The contents API allows for “chunked” saving of files, i.e. saving/transmitting in partial pieces:

  • This can only be used when the type of the model is file.

  • The model should be as otherwise expected for save(), with an added field chunk.

  • The value of chunk should be an integer starting at 1, and incrementing for each subsequent chunk, except for the final chunk, which should be indicated with a value of -1.

  • The model returned from using save() with chunk should be treated as unreliable for all chunks except the final one.

  • Any interaction with a file being saved in a chunked manner is unreliable until the final chunk has been saved. This includes directory listings.

Customizing Checkpoints

Customized Checkpoint definitions allows behavior to be altered and extended.

The Checkpoints and GenericCheckpointsMixin classes (from notebook.services.contents.checkpoints) have reusable code and are intended to be used together, but require the following methods to be implemented.

Checkpoints.rename_checkpoint(checkpoint_id, ...)

Rename a single checkpoint from old_path to new_path.

Checkpoints.list_checkpoints(path)

Return a list of checkpoints for a given file

Checkpoints.delete_checkpoint(checkpoint_id, ...)

delete a checkpoint for a file

GenericCheckpointsMixin.create_file_checkpoint(...)

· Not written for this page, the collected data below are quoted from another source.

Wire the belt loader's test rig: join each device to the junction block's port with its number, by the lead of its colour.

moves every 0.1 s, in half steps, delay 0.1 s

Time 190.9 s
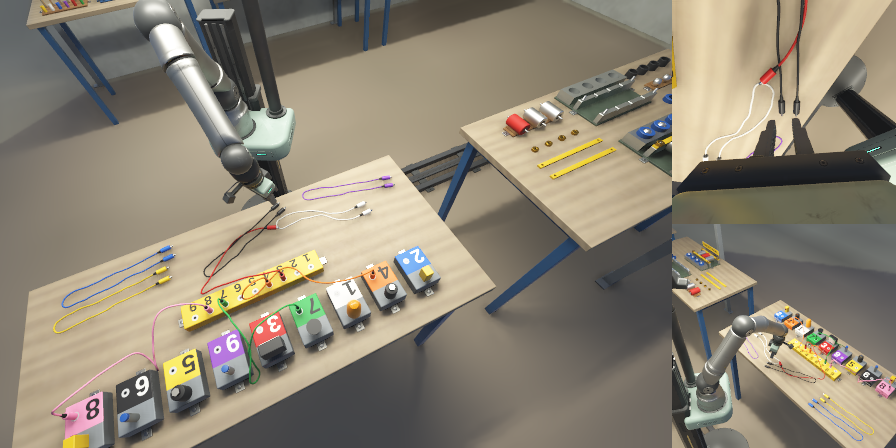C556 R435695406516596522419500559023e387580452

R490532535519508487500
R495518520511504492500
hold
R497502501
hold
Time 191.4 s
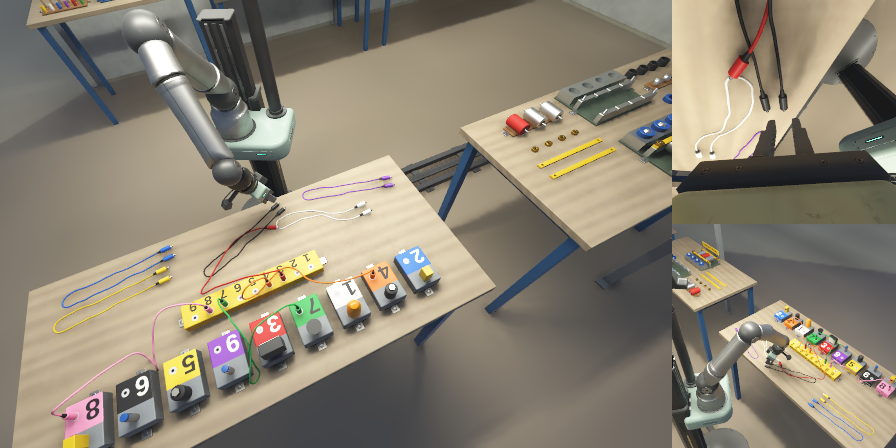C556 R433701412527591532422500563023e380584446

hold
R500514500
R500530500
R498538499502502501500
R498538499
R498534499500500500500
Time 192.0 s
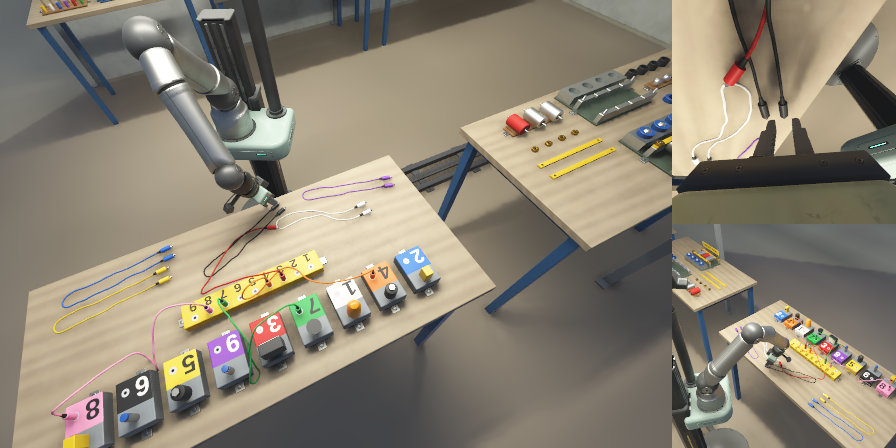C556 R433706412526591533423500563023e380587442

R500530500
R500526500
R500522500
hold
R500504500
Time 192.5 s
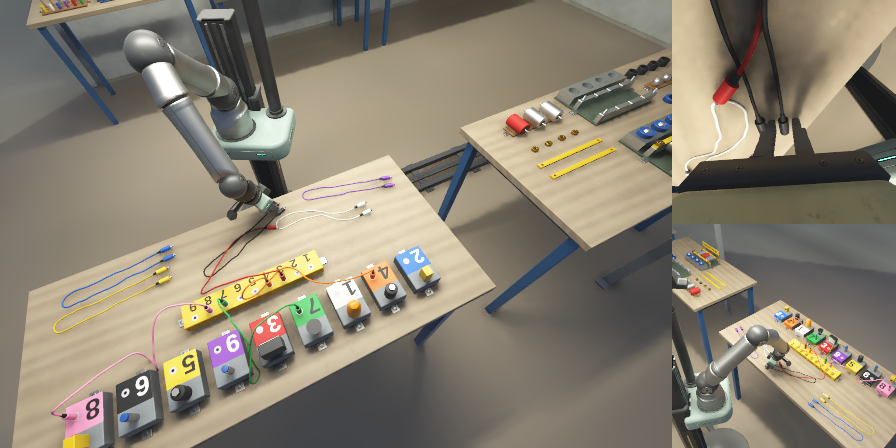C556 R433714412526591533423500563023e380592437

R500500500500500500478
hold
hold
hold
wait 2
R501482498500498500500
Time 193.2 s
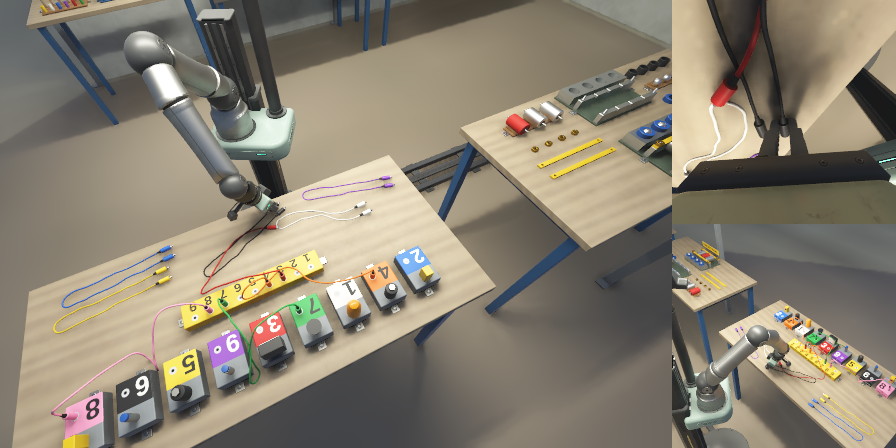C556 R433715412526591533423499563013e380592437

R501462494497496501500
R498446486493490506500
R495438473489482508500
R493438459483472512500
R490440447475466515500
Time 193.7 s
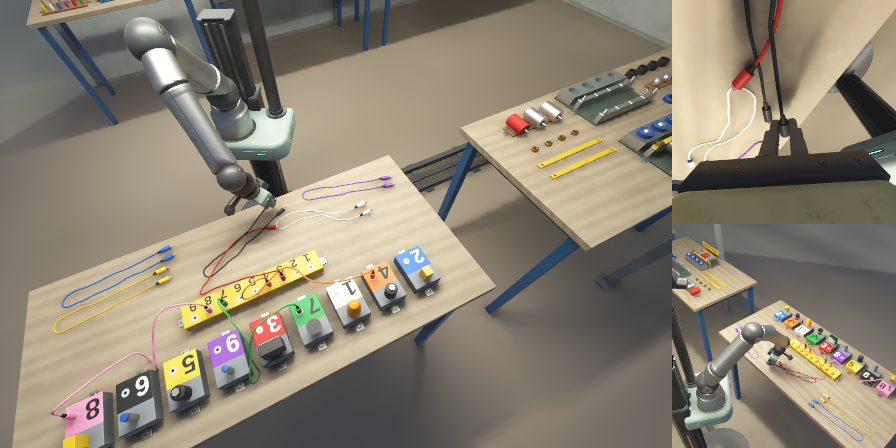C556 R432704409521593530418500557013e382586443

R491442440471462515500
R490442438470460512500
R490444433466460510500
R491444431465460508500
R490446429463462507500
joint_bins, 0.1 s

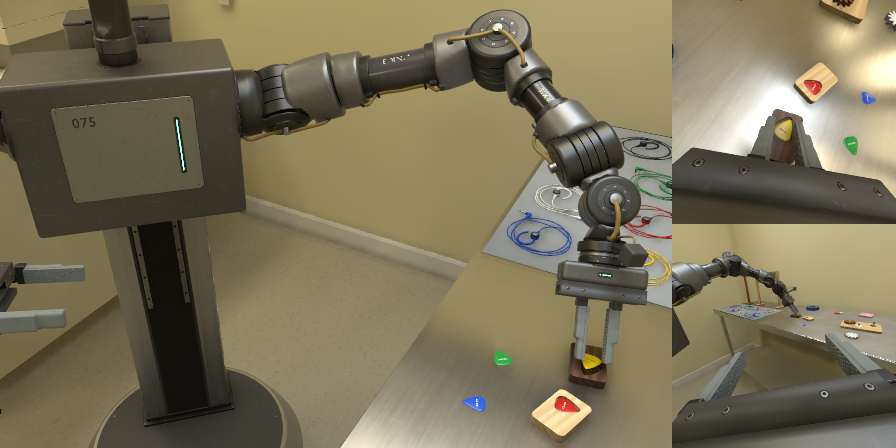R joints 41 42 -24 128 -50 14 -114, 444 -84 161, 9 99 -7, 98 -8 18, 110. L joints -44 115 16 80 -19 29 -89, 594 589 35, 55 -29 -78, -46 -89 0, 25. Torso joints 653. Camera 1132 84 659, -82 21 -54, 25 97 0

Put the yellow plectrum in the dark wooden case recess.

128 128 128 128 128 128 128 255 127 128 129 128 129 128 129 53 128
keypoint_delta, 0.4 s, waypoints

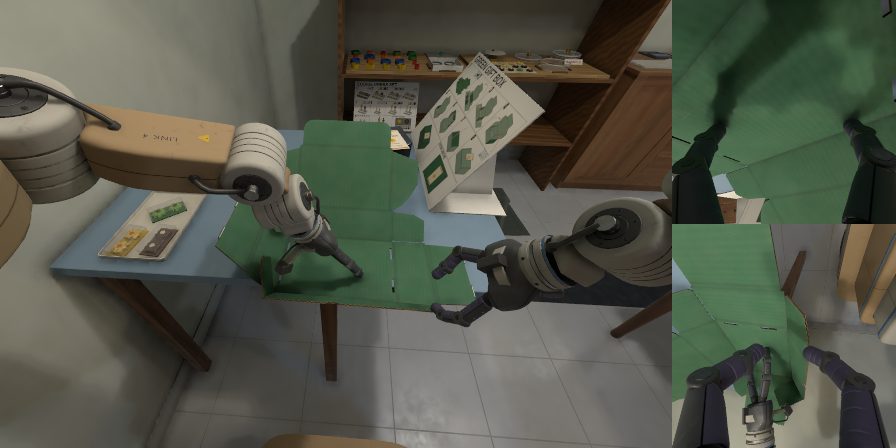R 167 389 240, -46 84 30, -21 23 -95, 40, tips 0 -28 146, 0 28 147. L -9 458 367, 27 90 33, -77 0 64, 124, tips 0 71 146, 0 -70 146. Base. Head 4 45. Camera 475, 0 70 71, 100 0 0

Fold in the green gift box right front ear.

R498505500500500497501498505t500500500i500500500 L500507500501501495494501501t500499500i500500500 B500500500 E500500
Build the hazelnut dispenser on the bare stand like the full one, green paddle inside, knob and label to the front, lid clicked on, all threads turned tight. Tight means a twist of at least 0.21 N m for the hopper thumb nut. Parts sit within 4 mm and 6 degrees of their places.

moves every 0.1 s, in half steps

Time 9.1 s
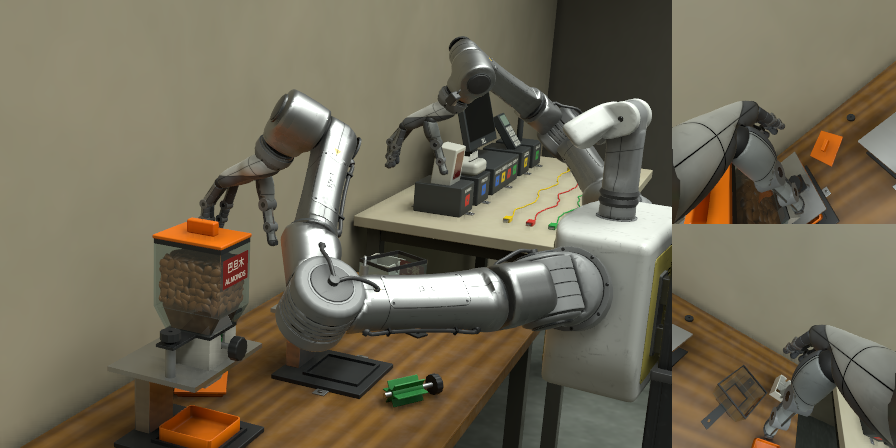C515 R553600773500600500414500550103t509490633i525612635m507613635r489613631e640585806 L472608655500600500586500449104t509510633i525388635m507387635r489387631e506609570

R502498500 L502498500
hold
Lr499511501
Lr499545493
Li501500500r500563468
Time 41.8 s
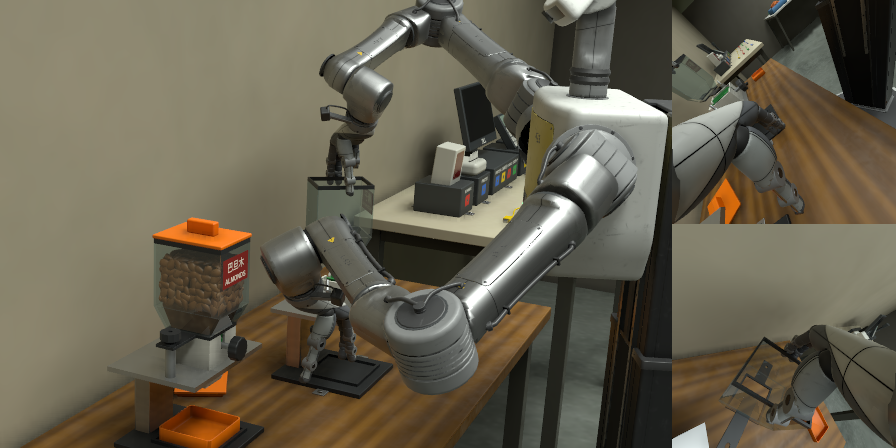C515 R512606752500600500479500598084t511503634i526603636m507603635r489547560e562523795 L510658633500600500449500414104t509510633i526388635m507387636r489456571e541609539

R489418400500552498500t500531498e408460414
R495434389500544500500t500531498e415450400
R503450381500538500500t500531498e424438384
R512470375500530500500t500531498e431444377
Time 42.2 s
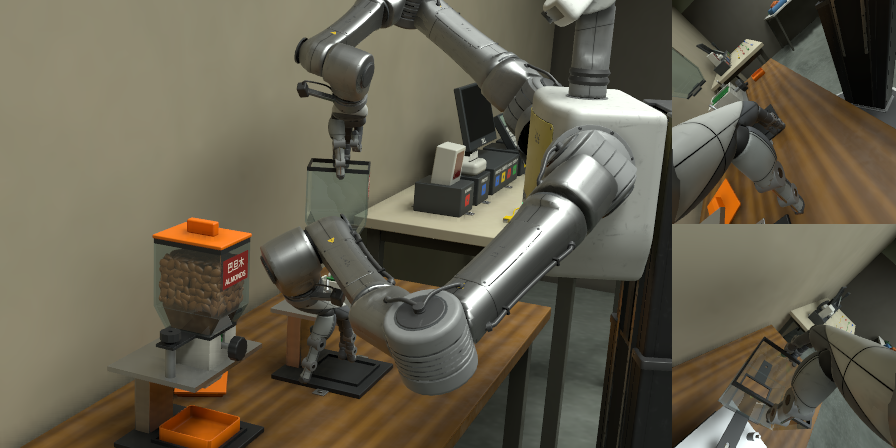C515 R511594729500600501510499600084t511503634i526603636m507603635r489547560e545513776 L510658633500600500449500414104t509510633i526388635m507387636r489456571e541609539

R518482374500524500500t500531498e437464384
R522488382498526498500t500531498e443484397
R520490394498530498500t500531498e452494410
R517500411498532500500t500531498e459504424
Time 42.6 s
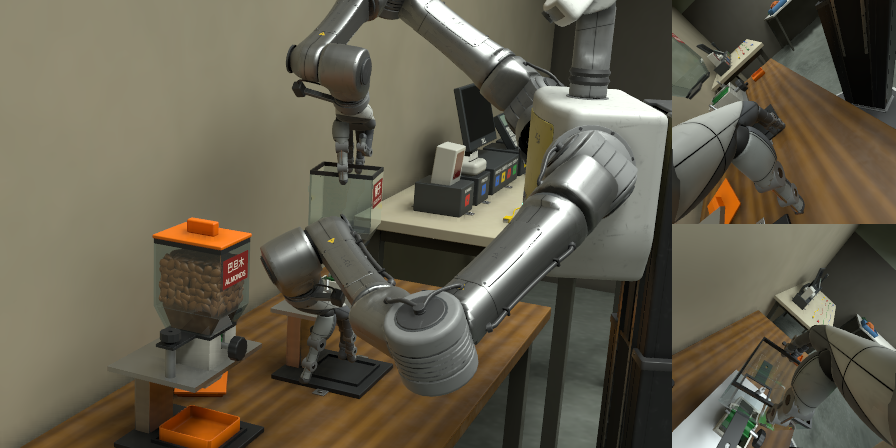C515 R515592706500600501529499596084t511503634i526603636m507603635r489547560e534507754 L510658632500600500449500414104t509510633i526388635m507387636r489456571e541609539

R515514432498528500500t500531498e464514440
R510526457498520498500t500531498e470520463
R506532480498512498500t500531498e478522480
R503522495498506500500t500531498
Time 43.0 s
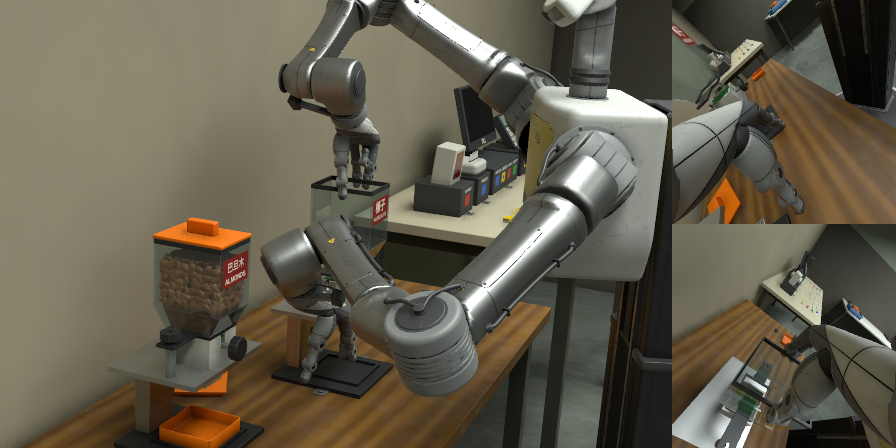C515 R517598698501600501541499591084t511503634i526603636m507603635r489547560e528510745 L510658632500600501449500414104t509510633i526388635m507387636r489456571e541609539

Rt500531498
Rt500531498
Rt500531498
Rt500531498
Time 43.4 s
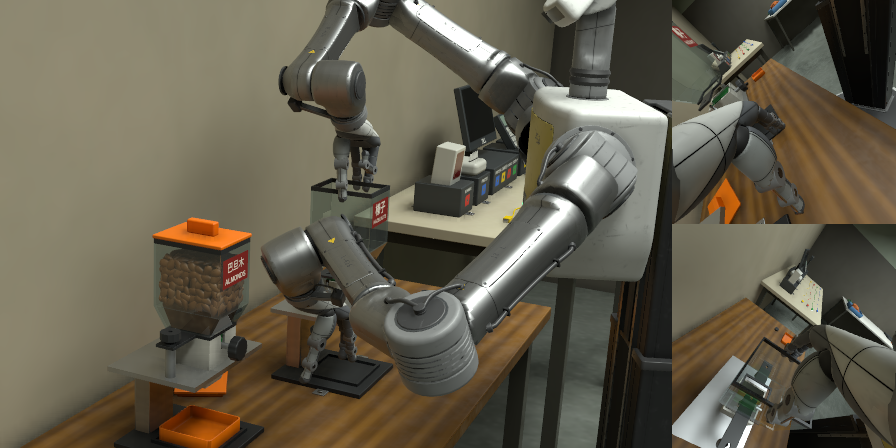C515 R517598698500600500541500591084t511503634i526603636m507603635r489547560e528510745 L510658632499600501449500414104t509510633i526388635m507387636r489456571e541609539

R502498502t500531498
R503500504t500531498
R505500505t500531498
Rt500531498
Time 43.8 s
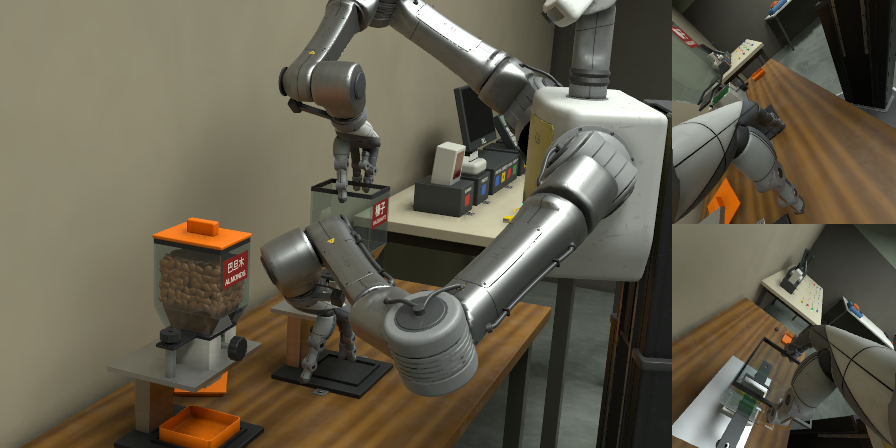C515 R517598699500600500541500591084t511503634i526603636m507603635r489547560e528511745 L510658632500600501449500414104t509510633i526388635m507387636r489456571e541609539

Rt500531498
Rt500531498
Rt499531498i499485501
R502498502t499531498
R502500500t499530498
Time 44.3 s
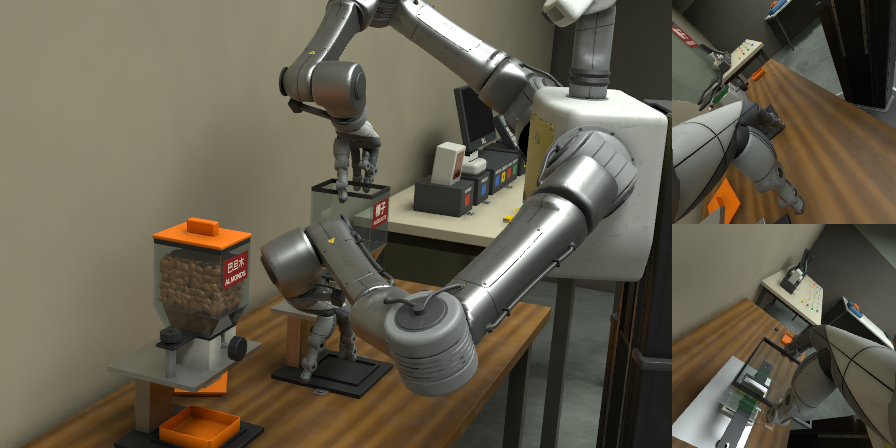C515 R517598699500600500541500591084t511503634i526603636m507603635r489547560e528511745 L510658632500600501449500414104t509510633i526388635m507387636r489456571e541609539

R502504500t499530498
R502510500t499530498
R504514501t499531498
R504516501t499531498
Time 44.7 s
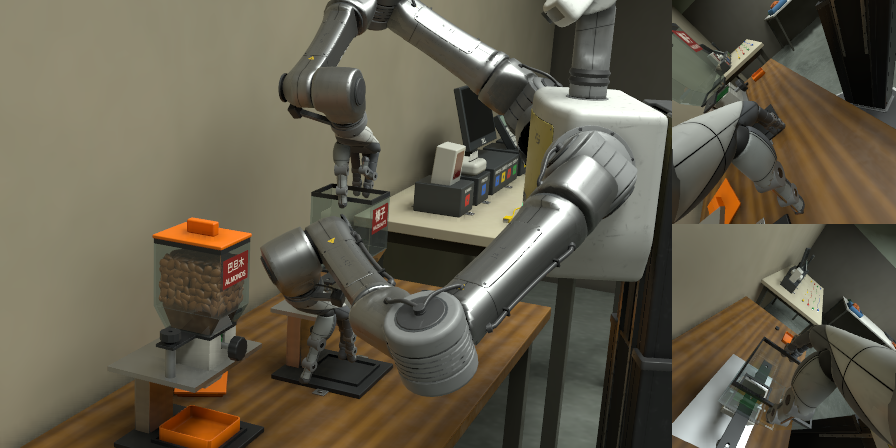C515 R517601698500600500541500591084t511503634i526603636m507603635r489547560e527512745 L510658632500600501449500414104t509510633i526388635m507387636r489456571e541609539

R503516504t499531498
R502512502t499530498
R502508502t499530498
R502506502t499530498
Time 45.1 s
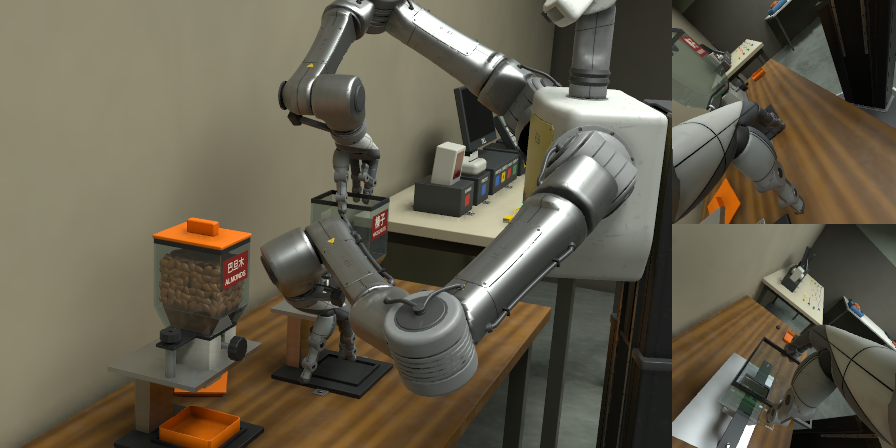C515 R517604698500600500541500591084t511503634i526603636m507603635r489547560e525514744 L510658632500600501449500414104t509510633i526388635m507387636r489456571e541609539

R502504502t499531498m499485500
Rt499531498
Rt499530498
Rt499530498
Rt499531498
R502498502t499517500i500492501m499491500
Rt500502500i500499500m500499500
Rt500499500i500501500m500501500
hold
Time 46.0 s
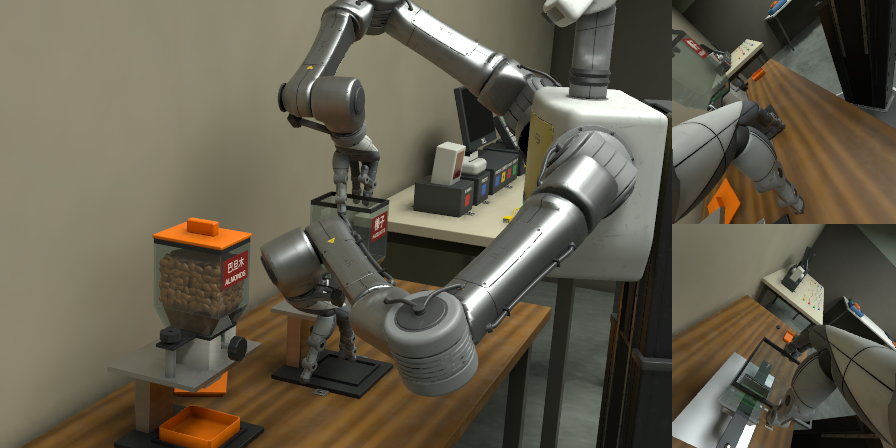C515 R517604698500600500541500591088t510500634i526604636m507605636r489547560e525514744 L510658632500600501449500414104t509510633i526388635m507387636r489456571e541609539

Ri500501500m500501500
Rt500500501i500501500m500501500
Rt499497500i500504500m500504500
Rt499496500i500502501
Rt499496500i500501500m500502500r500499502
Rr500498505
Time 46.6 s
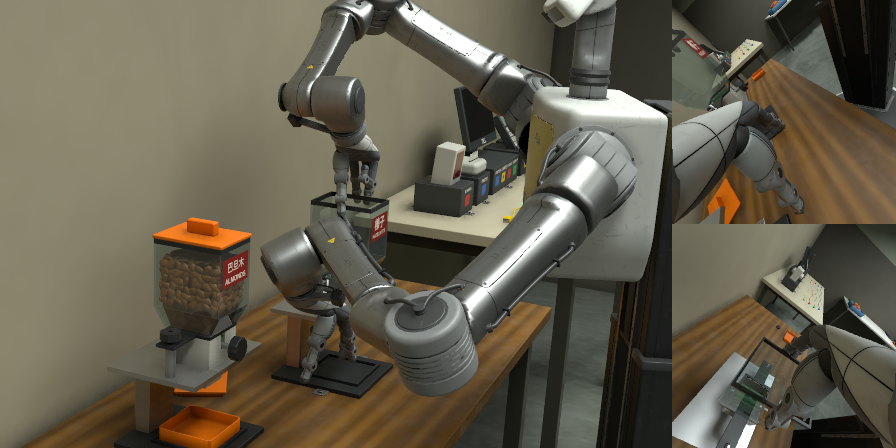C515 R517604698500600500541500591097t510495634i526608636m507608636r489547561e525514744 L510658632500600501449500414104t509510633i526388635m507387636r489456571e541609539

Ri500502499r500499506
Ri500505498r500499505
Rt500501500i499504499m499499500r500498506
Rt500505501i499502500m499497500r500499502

Create a checkpoint of the current state of a file

GenericCheckpointsMixin.create_notebook_checkpoint(nb, ...)

Create a checkpoint of the current state of a file

GenericCheckpointsMixin.get_file_checkpoint(...)

Get the content of a checkpoint for a non-notebook file.

GenericCheckpointsMixin.get_notebook_checkpoint(...)

Get the content of a checkpoint for a notebook.

No-op example

Here is an example of a no-op checkpoints object - note the mixin comes first. The docstrings indicate what each method should do or return for a more complete implementation.

class NoOpCheckpoints(GenericCheckpointsMixin, Checkpoints):
    """requires the following methods:"""
    def create_file_checkpoint(self, content, format, path):
        """ -> checkpoint model"""
    def create_notebook_checkpoint(self, nb, path):
        """ -> checkpoint model"""
    def get_file_checkpoint(self, checkpoint_id, path):
        """ -> {'type': 'file', 'content': <str>, 'format': {'text', 'base64'}}"""
    def get_notebook_checkpoint(self, checkpoint_id, path):
        """ -> {'type': 'notebook', 'content': <output of nbformat.read>}"""
    def delete_checkpoint(self, checkpoint_id, path):
        """deletes a checkpoint for a file"""
    def list_checkpoints(self, path):
        """returns a list of checkpoint models for a given file,
        default just does one per file
        """
        return []
    def rename_checkpoint(self, checkpoint_id, old_path, new_path):
        """renames checkpoint from old path to new path"""

See GenericFileCheckpoints in notebook.services.contents.filecheckpoints for a more complete example.

Testing

notebook.services.contents.tests includes several test suites written against the abstract Contents API. This means that an excellent way to test a new ContentsManager subclass is to subclass our tests to make them use your ContentsManager.

Note

PGContents is an example of a complete implementation of a custom ContentsManager. It stores notebooks and files in PostgreSQL and encodes directories as SQL relations. PGContents also provides an example of how to re-use the notebook’s tests.